A1019
Title: Debiased regression adjustment in completely randomized experiments with moderately high-dimensional covariates
Authors: Xin Lu - Tsinghua University (China)
Fan Yang - Tsinghua University (China)
Yuhao Wang - Tsinghua University and Shanghai Qi Zhi Institute (China) [presenting]
Abstract: The completely randomized experiment is the gold standard for causal inference. When the covariate information is available, one typical way is to include them in covariate adjustments for more accurate estimation. This problem is investigated under the randomization-based framework. Under this framework, to achieve asymptotically valid inference, existing estimators usually require either (i) that the dimension of covariates p is much smaller than sample size n; or (ii) certain sparsity constraints on the linear representations of potential outcomes constructed via possibly high-dimensional covariates.
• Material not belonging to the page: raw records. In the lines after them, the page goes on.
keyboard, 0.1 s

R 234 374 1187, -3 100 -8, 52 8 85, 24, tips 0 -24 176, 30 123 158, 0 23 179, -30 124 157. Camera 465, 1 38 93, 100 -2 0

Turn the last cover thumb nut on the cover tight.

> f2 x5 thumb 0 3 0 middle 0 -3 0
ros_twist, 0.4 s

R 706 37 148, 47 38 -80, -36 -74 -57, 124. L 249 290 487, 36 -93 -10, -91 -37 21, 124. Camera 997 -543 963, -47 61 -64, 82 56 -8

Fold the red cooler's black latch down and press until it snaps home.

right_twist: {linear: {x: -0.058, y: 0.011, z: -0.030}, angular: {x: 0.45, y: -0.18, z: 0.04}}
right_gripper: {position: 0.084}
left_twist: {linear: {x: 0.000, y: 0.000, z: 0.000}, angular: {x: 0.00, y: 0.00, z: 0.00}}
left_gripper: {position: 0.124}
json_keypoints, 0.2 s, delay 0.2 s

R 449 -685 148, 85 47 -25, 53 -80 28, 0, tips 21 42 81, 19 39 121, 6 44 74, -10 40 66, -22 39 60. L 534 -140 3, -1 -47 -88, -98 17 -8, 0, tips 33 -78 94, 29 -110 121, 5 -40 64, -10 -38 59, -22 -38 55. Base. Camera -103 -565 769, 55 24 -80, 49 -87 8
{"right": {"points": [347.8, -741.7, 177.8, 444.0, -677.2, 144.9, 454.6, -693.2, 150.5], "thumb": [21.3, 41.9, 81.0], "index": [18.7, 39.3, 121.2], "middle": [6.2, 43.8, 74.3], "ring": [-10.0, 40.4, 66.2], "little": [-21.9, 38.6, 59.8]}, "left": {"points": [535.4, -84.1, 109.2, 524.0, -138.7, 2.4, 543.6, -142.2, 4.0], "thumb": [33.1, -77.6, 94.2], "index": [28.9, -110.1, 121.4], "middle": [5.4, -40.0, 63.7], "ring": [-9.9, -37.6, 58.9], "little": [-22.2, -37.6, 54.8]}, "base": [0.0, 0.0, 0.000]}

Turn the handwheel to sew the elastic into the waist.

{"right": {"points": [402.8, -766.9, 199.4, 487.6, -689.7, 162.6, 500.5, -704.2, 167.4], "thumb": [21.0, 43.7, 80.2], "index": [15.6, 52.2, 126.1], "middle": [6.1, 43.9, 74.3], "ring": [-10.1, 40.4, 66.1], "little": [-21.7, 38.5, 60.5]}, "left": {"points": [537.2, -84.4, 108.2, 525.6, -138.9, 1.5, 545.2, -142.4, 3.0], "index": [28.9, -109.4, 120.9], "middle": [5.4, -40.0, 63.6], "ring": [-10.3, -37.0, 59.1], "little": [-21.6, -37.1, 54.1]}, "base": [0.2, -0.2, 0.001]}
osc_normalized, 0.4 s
The moderately high-dimensional regime is considered where p is allowed to be in the same order of magnitude as n. A novel debiased estimator is developed with a corresponding inference procedure, and its asymptotic normality is established under mild assumptions. The estimator is model-free and does not require any sparsity constraint on the potential outcome's linear representations. Its asymptotic efficiency improvements are also discussed over the unadjusted treatment effect estimator under different dimensionality constraints. Numerical analysis confirms that compared to other regression adjustment-based treatment effect estimators, the debiased estimator performs well in moderately high dimensions.